Where are the irrational numbers?

Question

I’m new to real analysis and have recently encountered the fact that there are more irrational numbers than rational. However, I can’t seem to reconcile the fact that I can easily think of rational numbers but not irrationals. So, my question is, where are the irrationals? To illustrate what I mean: Where do I have to go in the real number line to find this great amount of irrationals? Do I have to look deep into small numbers? In other words, there’s not a lot of irrationals in easily-identifiable numbers (like whole numbers or their square roots) but once we go deep to where numbers are separated by an arbitrarily small number, say 1/100000000, we find lots of irrationals. Or maybe the irrationals are hiding somewhere in the millions and billions, but not in numbers that a human would easily count (like 1-100).
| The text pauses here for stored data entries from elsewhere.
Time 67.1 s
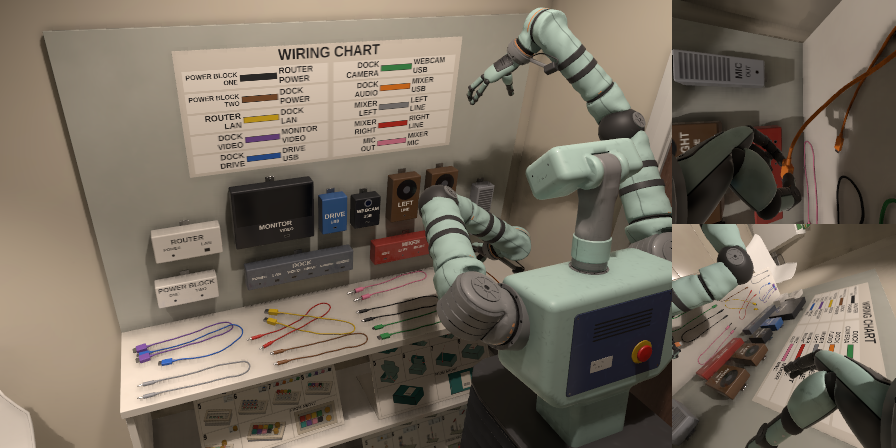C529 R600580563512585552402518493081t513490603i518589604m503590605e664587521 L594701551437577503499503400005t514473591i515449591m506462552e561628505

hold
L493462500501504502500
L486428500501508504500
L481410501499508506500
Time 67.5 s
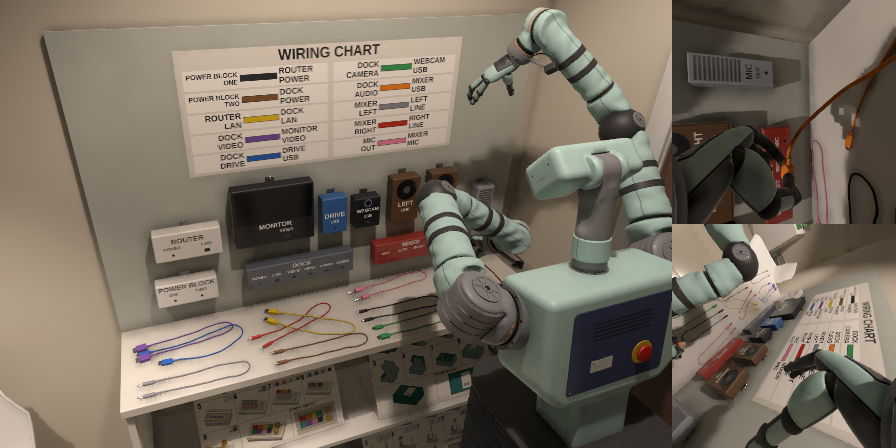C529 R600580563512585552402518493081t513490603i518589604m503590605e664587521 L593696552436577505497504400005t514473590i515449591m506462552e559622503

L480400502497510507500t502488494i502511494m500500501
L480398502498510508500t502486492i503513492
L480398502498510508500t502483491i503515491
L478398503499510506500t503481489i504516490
In a sense this question is a bit vague, and my image of the irrational number line is vague, but hopefully it’s clear what I mean. Where are the irrationals!?

Answer 1

Finding irrationals has been dubbed to be like "finding hay in a haystack". They literally are everywhere in the reals, but it's very hard to explicitly list many of them (outside of roots).
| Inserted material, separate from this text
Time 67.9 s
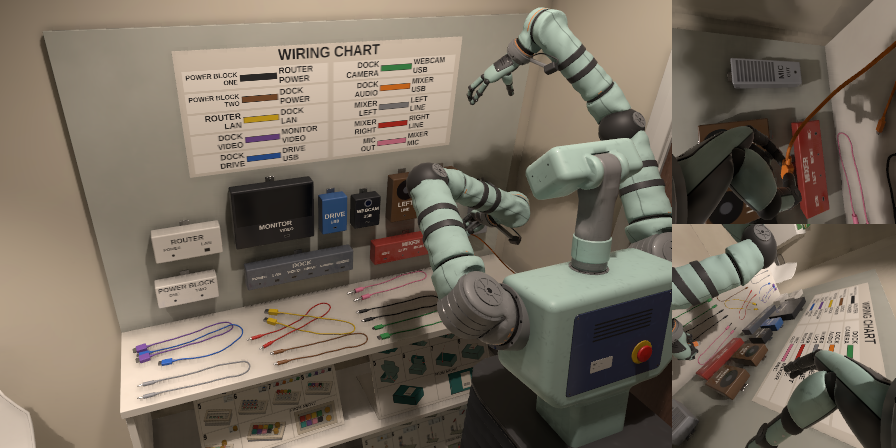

Perhaps the best perspective I can offer is the decimal one. Real number can be expressed as decimal expansions. Which decimal expansions correspond to rational numbers? Those that are "eventually periodic", i.e., their decimal expansion eventually begins looping with some period.
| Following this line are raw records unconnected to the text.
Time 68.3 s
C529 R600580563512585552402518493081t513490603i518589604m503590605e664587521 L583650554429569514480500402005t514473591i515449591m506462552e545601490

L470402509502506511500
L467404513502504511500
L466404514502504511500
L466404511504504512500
At least to me, the idea of there being far fewer numbers that are eventually periodic than numbers that aren't is a much easier bullet to bite than abstractly thinking about the sizes of irrational and rational sets.

Answer 2

A slightly different take on Rushabh's answer that might make it even easier to appreciate: rather than speaking of the analytic rationals and reals, I'm going to speak of some topological 'rationals' and 'reals' — that is, a countable set of values and an uncountable set that is the completion of the countable ones.

To do this, I'm going to throw away the arithmetic structure of numbers and look only at the metric structure of who's close to who, and I'm going to replace the rationals with the dyadic rationals (between 0 and 1). This structure has an 'easier' isomorphic description: the rationals in this world correspond to all finite-length binary sequences $\{a_1, a_2, \ldots, a_n\}$, and the reals correspond to all$^*$ infinite-length binary sequences $\{a_1, a_2, \ldots, a_n, a_{n+1}, \ldots\}$. We can talk about how close one sequence is to another: if we have two sequences $\mathbf{a}=\{a_i\}$ and $\mathbf{b}=\{b_i\}$, then we define the distance between them as $2^{-n}$, with $n$ being the first index where they disagree. Likewise, we can put an order on these sequences: again letting $n$ be the first index where $\{a_i\}$ and $\{b_i\}$ disagree, we say $\mathbf{a}\gt\mathbf{b}$ iff $a_n\gt b_n$ — in other words, if $a_n=1$ and $b_n=0$.

I find this model a lot easier to think of in terms of completions and density: it's easy to see that there are infinitely many rationals between any two rationals, but that there are 'even more' reals — every infinite binary sequence, not just the finite ones.

$^*$ To be a little more proper about respecting the distance, we need to work with an equivalence relation that identifies any finite sequence $\{a_i: i\leq m\}$ with all the 'zero-terminated' sequences $\{b_i: i\leq n\}$ that have $b_i=a_i$ for $1\leq i\leq m$ and $b_i=0$ for $m\lt i\leq n$, as well as the infinitely long zero-terminated $n\to infty$ limit of the various $\mathbf{b}$s. But these are IMHO technical details, and for a raw understanding I find it a little better to just ignore them.